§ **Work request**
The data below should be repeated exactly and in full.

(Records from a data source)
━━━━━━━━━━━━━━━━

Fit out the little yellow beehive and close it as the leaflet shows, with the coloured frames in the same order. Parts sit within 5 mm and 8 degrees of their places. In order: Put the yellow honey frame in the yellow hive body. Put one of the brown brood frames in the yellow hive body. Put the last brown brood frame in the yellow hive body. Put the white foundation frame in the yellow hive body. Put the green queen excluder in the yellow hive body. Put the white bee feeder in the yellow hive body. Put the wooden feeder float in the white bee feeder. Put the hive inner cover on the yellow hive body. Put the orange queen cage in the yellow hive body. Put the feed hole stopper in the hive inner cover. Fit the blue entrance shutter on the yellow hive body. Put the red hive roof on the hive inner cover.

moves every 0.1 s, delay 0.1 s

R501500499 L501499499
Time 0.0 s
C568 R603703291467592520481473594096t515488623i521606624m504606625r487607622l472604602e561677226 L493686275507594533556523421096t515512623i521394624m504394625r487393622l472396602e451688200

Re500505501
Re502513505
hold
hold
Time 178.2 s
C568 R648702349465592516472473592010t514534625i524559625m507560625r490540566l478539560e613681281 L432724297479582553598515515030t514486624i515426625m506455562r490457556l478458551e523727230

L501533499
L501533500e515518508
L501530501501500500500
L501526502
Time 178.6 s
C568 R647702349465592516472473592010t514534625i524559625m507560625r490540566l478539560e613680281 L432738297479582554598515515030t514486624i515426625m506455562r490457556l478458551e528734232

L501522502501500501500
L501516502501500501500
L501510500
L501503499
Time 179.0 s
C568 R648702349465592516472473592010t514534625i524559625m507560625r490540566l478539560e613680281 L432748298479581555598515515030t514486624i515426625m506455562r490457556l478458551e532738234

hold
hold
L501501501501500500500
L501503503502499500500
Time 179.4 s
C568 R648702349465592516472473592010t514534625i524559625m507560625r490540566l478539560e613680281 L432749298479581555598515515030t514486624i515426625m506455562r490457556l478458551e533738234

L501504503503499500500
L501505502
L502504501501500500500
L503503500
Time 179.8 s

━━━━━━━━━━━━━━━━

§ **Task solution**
Fit out the little yellow beehive and close it as the leaflet shows, with the coloured frames in the same order. Parts sit within 5 mm and 8 degrees of their places. In order: Put the yellow honey frame in the yellow hive body. Put one of the brown brood frames in the yellow hive body. Put the last brown brood frame in the yellow hive body. Put the white foundation frame in the yellow hive body. Put the green queen excluder in the yellow hive body. Put the white bee feeder in the yellow hive body. Put the wooden feeder float in the white bee feeder. Put the hive inner cover on the yellow hive body. Put the orange queen cage in the yellow hive body. Put the feed hole stopper in the hive inner cover. Fit the blue entrance shutter on the yellow hive body. Put the red hive roof on the hive inner cover.

moves every 0.1 s, delay 0.1 s

R501500499 L501499499
Time 0.0 s
C568 R603703291467592520481473594096t515488623i521606624m504606625r487607622l472604602e561677226 L493686275507594533556523421096t515512623i521394624m504394625r487393622l472396602e451688200

Re500505501
Re502513505
hold
hold
Time 178.2 s
C568 R648702349465592516472473592010t514534625i524559625m507560625r490540566l478539560e613681281 L432724297479582553598515515030t514486624i515426625m506455562r490457556l478458551e523727230

L501533499
L501533500e515518508
L501530501501500500500
L501526502
Time 178.6 s
C568 R647702349465592516472473592010t514534625i524559625m507560625r490540566l478539560e613680281 L432738297479582554598515515030t514486624i515426625m506455562r490457556l478458551e528734232

L501522502501500501500
L501516502501500501500
L501510500
L501503499
Time 179.0 s
C568 R648702349465592516472473592010t514534625i524559625m507560625r490540566l478539560e613680281 L432748298479581555598515515030t514486624i515426625m506455562r490457556l478458551e532738234

hold
hold
L501501501501500500500
L501503503502499500500
Time 179.4 s
C568 R648702349465592516472473592010t514534625i524559625m507560625r490540566l478539560e613680281 L432749298479581555598515515030t514486624i515426625m506455562r490457556l478458551e533738234

L501504503503499500500
L501505502
L502504501501500500500
L503503500
Time 179.8 s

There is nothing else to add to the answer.